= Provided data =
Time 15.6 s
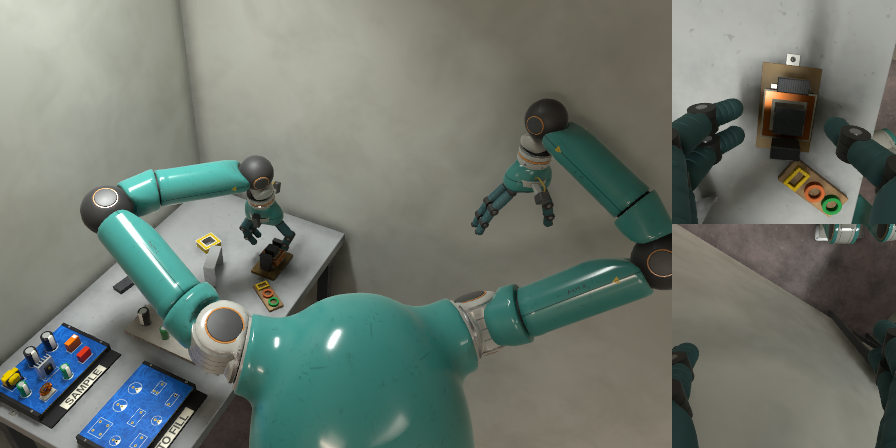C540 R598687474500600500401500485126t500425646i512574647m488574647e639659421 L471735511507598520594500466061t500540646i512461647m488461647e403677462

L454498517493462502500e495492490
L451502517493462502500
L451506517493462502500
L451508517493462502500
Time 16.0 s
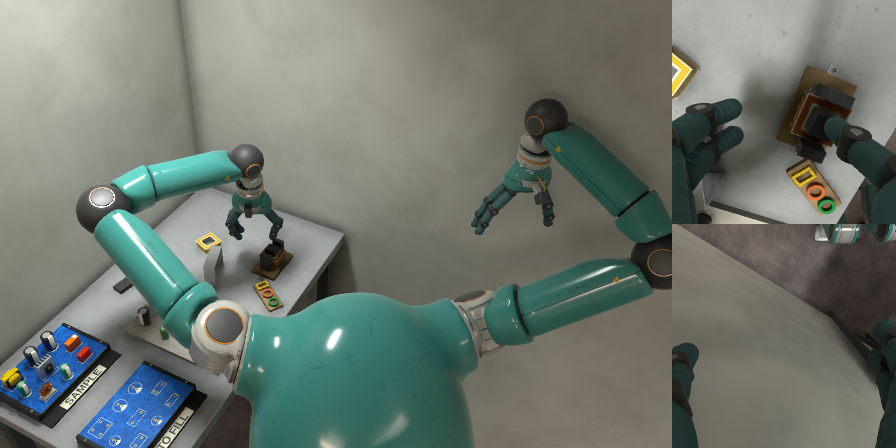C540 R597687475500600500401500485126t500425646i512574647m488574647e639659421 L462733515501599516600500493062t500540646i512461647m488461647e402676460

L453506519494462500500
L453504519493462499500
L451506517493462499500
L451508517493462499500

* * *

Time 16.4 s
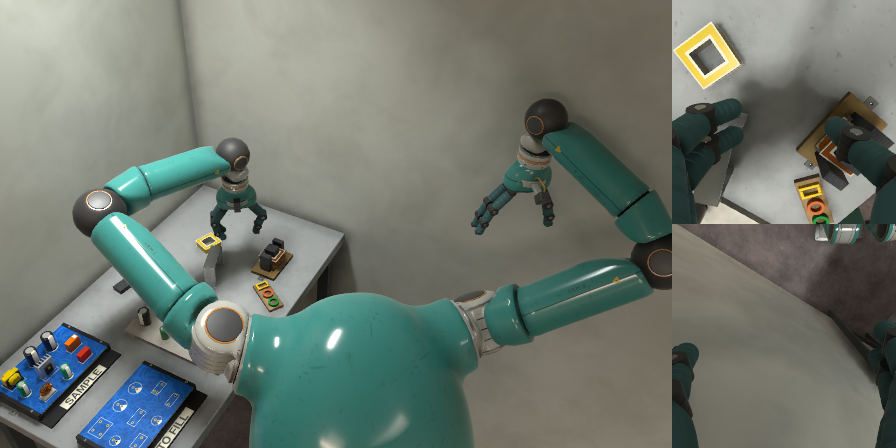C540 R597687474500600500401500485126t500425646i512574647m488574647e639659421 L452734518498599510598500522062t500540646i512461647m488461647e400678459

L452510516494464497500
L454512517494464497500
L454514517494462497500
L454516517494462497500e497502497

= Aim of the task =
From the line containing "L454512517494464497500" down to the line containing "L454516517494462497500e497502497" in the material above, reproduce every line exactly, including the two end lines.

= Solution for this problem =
L454512517494464497500
L454514517494462497500
L454516517494462497500e497502497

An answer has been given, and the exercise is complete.